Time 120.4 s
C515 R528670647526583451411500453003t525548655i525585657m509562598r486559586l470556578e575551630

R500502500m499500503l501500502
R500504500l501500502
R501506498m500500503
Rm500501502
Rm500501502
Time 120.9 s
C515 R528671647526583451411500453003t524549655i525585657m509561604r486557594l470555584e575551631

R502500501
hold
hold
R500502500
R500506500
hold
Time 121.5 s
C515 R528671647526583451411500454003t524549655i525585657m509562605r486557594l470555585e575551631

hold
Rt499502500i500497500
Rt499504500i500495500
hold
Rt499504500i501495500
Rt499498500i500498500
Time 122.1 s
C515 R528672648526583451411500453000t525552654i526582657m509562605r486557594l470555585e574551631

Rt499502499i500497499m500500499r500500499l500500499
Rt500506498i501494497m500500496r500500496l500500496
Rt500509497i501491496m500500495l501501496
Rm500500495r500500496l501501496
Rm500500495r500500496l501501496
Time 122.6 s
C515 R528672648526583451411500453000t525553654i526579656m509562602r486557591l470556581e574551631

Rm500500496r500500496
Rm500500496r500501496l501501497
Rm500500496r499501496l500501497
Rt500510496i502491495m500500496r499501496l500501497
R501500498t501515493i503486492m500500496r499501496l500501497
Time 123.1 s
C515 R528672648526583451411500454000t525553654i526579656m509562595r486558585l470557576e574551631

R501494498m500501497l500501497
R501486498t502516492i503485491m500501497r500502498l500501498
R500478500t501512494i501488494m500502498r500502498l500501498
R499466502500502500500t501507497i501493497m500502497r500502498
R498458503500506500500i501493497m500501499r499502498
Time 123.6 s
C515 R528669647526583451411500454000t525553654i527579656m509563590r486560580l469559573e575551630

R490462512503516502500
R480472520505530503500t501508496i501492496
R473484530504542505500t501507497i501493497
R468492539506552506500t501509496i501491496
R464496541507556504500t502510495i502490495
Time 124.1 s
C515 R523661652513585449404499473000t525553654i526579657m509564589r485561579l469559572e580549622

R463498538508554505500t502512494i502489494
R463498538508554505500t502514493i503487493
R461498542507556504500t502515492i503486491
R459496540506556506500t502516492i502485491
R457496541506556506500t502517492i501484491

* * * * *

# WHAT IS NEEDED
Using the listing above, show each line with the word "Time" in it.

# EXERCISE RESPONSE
Time 120.4 s
Time 120.9 s
Time 121.5 s
Time 122.1 s
Time 122.6 s
Time 123.1 s
Time 123.6 s
Time 124.1 s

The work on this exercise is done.